The team built an initial quick solution that did not scale well. Learning from that effort, they separated storage and compute and currently use Parquet for data storage and Snowflake as a big data query engine.
De Barron reports a huge savings with the RWD Assets—more than 80% decrease in cost—as well as increased performance. “This gave us a lot of confidence,” she said, and the team migrated legacy datasets from Cloudera and OMOP CDM from Redshift into RWD Store and connected RWD Store to the S3 buckets housing MIMIC III and MIMIC IV.

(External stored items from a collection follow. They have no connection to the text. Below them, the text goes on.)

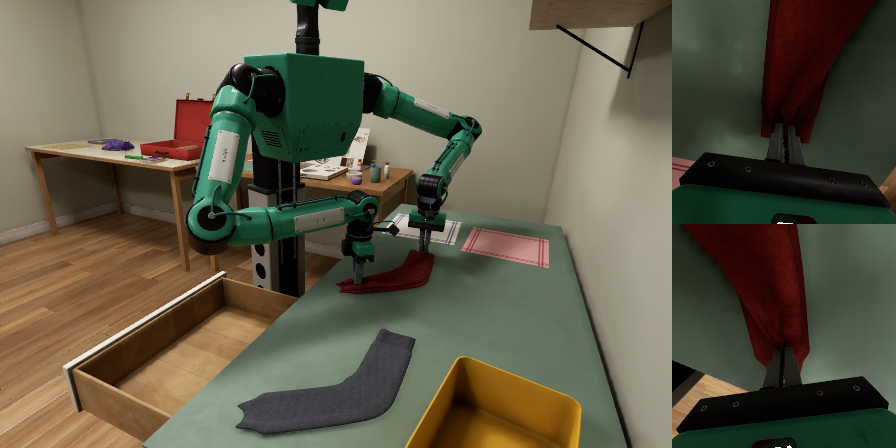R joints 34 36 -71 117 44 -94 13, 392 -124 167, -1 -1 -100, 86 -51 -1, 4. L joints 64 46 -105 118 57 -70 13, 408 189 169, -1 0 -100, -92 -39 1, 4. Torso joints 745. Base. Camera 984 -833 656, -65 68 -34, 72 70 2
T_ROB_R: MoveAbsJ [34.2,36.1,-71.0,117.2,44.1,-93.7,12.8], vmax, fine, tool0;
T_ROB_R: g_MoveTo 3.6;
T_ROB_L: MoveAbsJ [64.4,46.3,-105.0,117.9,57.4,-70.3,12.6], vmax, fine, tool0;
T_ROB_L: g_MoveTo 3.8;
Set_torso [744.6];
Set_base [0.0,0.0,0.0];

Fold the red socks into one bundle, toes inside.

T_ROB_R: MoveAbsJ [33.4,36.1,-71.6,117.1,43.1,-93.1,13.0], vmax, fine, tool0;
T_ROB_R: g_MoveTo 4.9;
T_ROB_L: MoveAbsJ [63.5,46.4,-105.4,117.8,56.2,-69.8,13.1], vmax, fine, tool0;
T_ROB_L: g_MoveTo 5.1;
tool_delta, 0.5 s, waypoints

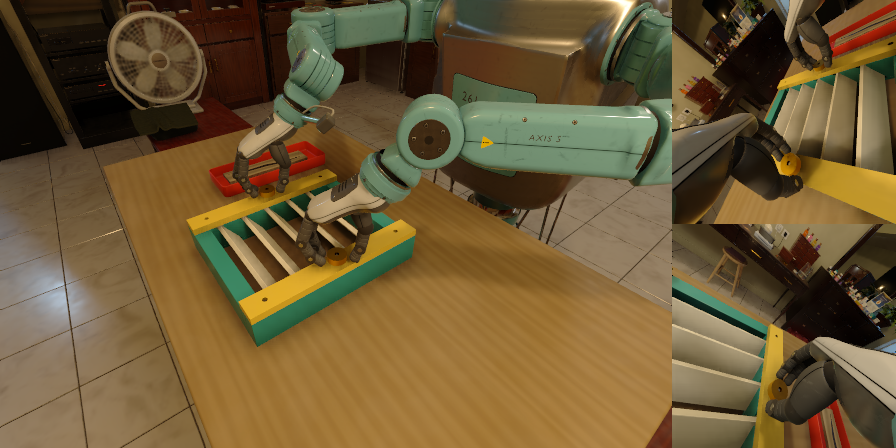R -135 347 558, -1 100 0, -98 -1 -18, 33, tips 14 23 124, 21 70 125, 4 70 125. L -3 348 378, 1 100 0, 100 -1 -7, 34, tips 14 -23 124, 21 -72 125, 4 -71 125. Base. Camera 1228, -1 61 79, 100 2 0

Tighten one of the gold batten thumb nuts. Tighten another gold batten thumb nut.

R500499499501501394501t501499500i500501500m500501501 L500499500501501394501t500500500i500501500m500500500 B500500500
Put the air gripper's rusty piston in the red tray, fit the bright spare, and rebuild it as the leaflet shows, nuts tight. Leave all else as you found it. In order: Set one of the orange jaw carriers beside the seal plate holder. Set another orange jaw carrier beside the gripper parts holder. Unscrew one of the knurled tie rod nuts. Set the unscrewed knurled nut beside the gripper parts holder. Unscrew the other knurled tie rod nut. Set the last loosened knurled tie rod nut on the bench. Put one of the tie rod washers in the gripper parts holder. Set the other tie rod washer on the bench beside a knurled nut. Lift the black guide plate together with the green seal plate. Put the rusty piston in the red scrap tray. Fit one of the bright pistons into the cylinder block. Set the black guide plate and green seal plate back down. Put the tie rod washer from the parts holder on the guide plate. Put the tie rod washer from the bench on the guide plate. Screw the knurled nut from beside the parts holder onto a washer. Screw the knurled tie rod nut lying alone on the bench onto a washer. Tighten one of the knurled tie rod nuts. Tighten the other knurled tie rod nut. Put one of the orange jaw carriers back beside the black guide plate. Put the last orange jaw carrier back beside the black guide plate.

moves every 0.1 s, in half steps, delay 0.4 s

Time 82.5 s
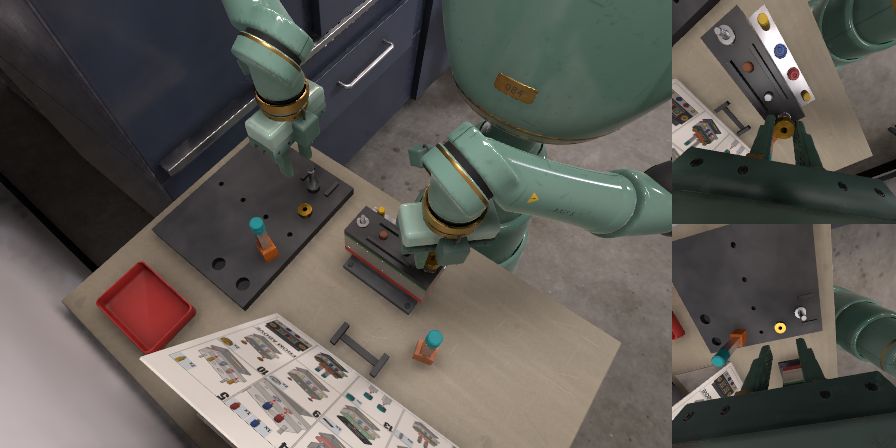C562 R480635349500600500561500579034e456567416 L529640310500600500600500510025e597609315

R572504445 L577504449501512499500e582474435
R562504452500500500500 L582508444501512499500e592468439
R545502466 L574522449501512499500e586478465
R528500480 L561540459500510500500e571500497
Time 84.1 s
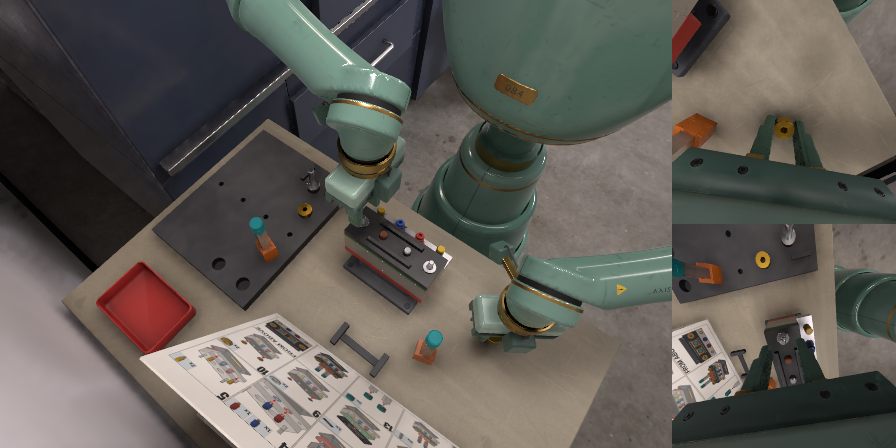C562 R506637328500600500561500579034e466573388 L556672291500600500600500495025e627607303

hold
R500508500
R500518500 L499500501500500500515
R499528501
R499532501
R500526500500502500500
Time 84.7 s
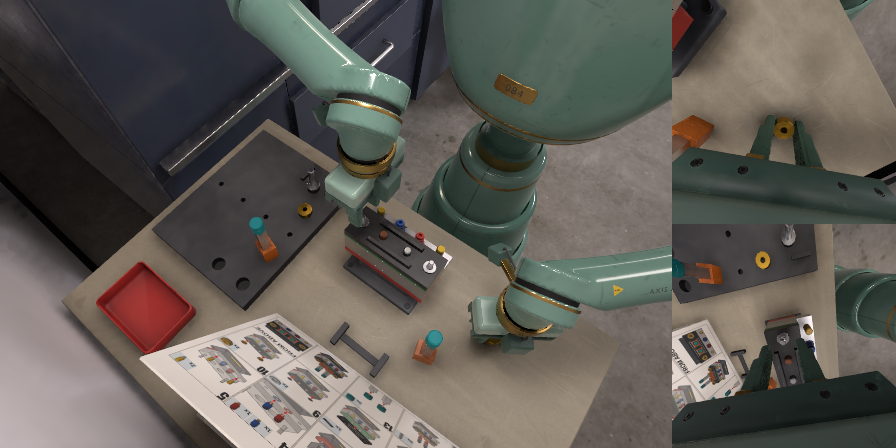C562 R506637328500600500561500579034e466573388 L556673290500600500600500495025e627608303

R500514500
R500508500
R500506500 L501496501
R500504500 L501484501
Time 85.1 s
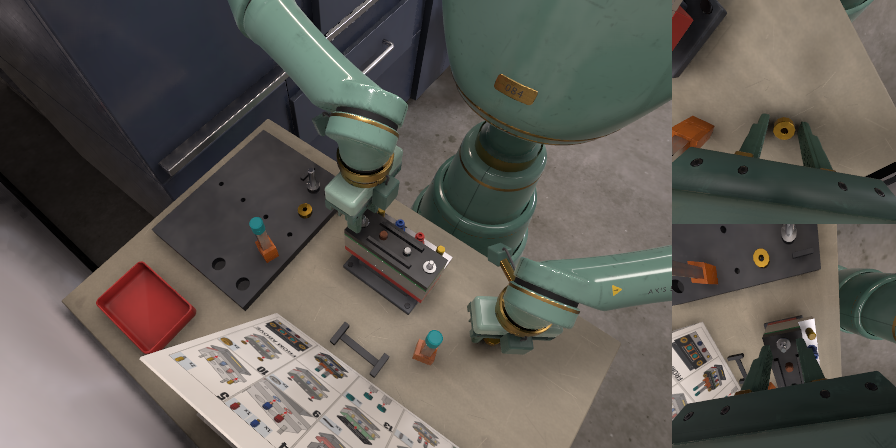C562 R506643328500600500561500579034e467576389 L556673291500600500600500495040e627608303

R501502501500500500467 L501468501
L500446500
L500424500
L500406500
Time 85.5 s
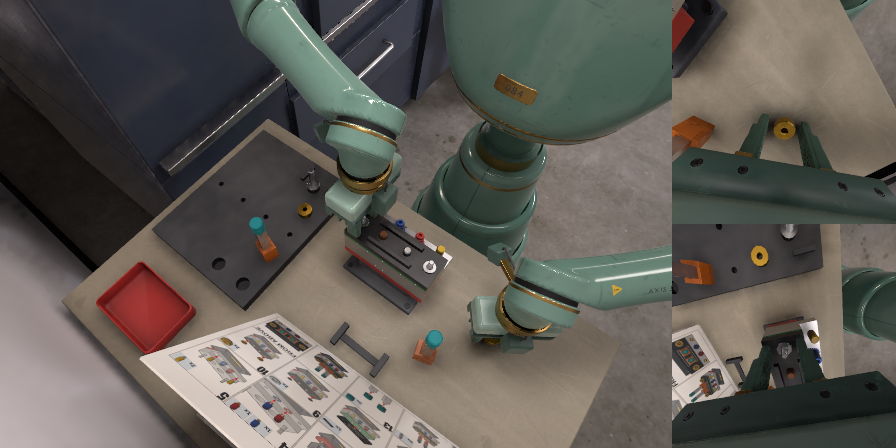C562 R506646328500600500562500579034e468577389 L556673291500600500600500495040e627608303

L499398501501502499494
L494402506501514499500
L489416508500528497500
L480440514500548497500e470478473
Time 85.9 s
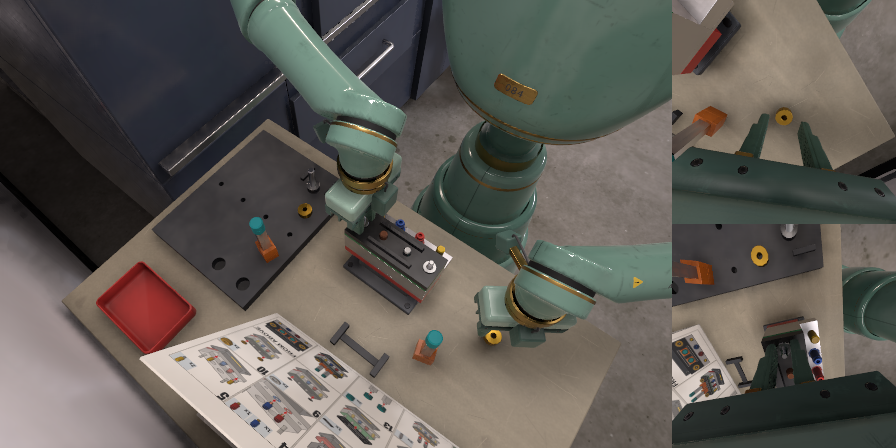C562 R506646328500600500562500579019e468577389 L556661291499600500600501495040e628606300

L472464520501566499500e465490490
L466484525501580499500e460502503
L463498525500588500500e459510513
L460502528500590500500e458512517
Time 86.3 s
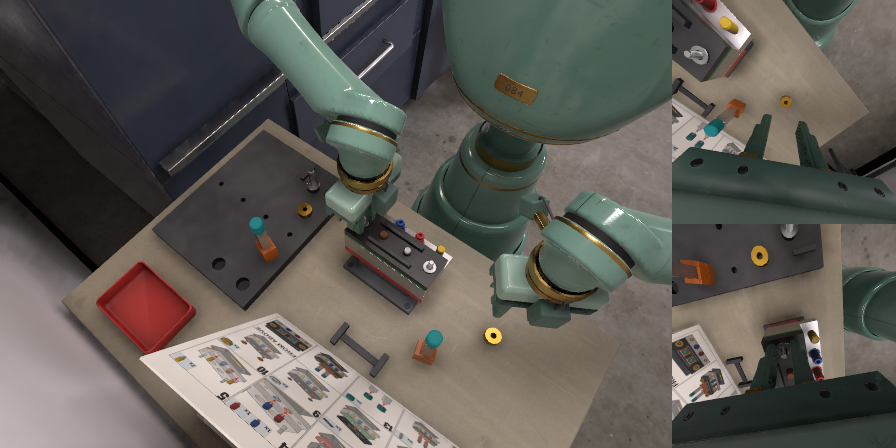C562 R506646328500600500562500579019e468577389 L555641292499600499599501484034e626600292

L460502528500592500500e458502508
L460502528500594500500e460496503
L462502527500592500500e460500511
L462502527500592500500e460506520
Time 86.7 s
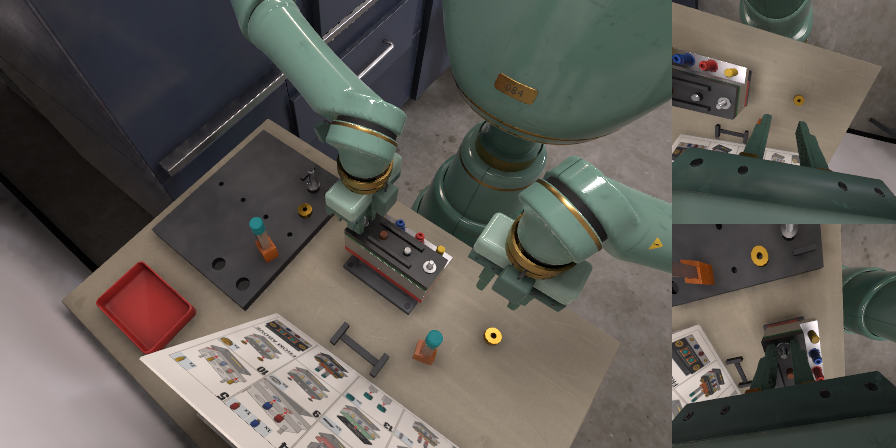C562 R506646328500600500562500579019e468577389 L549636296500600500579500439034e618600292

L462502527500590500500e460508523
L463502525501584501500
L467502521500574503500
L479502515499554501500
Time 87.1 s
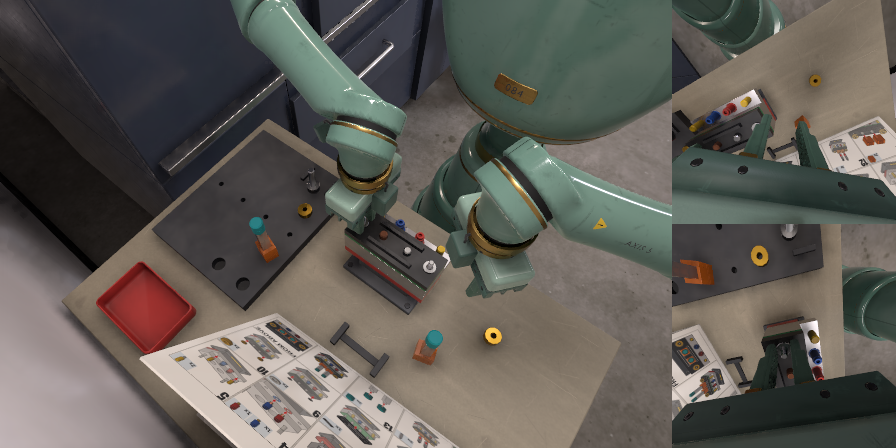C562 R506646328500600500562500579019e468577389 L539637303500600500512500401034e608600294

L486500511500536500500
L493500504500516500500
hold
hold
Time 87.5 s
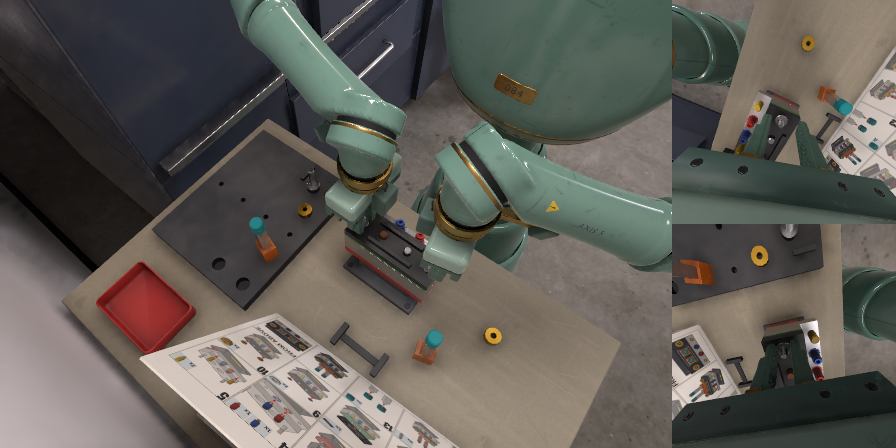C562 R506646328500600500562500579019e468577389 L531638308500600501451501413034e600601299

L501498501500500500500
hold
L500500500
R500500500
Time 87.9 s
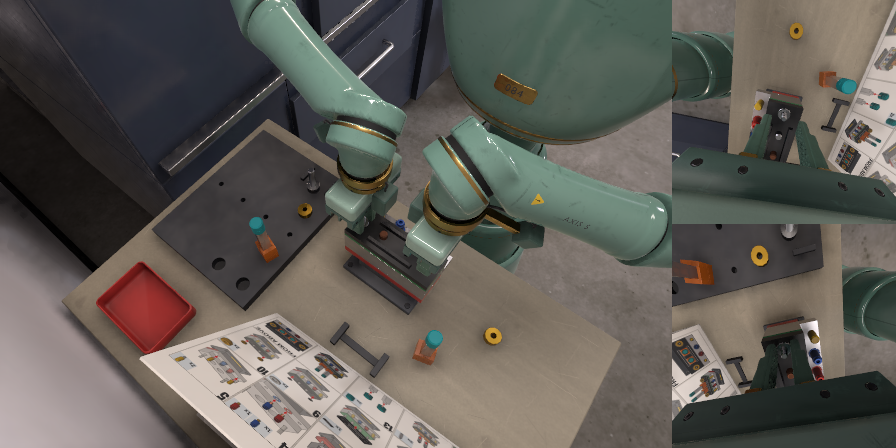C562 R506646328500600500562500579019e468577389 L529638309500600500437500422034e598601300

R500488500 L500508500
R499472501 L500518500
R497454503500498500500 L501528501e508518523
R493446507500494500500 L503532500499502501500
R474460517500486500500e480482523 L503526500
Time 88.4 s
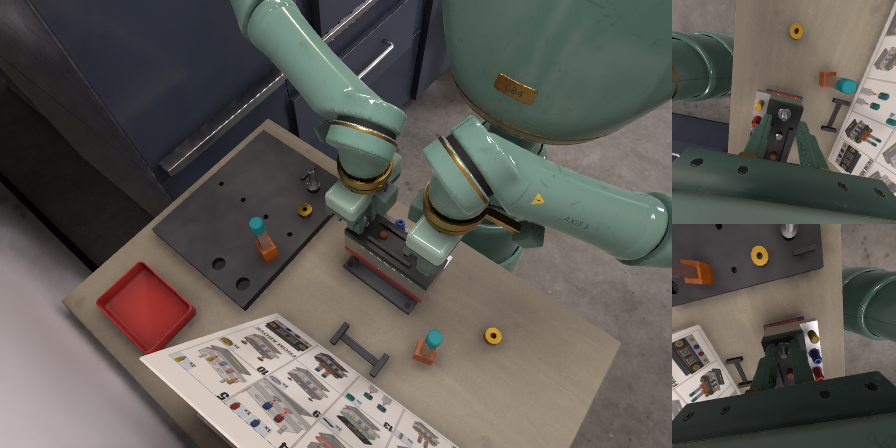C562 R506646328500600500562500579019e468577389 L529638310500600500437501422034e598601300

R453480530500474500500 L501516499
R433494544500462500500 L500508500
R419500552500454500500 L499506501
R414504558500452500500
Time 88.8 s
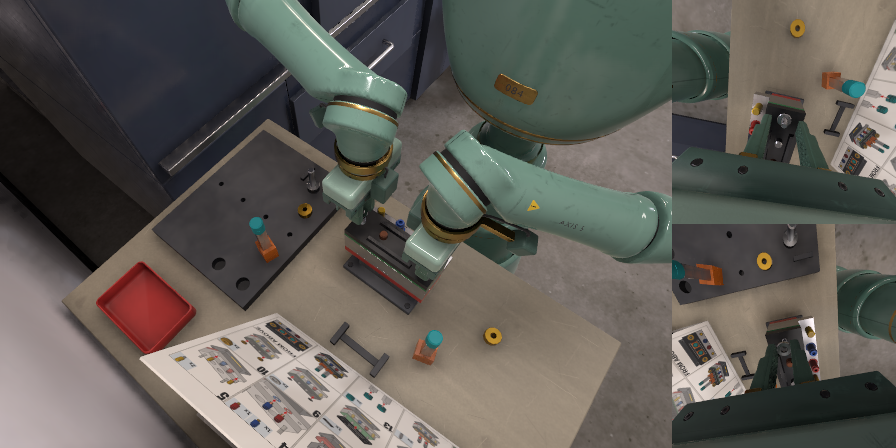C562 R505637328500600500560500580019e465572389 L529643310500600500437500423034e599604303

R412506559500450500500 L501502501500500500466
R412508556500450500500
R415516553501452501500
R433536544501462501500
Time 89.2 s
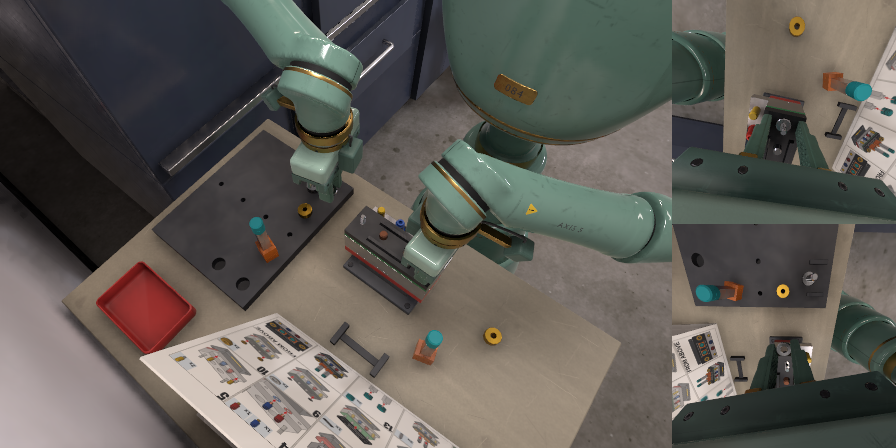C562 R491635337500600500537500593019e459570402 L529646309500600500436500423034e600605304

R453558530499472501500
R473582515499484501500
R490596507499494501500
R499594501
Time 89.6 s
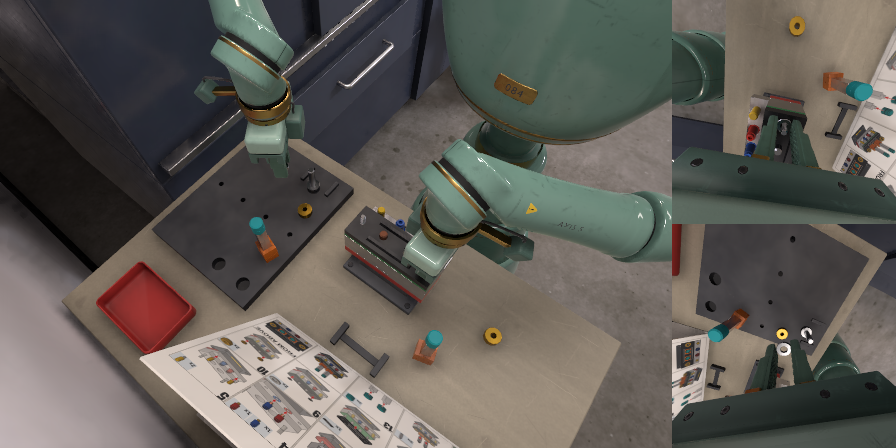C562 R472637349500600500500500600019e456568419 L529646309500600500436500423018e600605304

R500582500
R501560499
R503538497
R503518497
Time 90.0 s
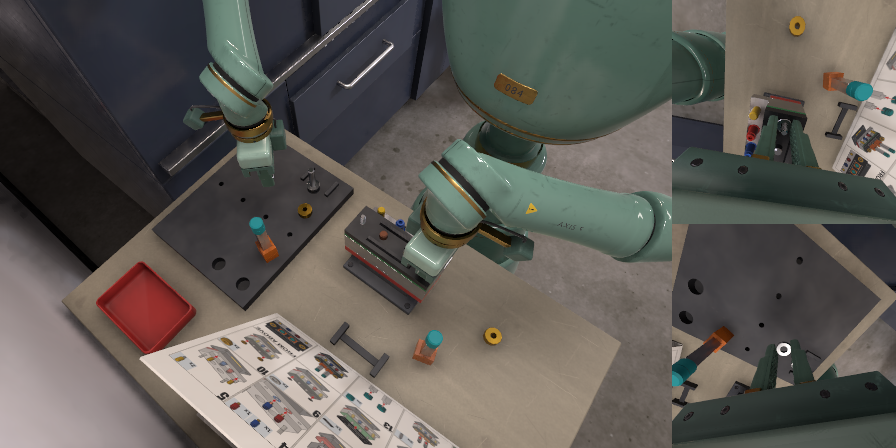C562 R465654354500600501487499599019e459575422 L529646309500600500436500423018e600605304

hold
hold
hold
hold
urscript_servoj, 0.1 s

“Now people call us and ask, ‘We have a new real-world dataset; can you make it available for us?’ And we can usually in one or two weeks.”
De Barron has already identified the next data product her team will develop. With 10 to 15 years of longitudinal real-world data in some cases, she envisions a data product that will provide corrected longitudinal patient cohorts as a product. This will require standardizing across historically-evolving patient diagnosis code dictionaries and confirming that individual patients are identified correctly over time.
“We want to make a little data product to make the historization of these dictionaries and have one look and feel for our consumers,” she said.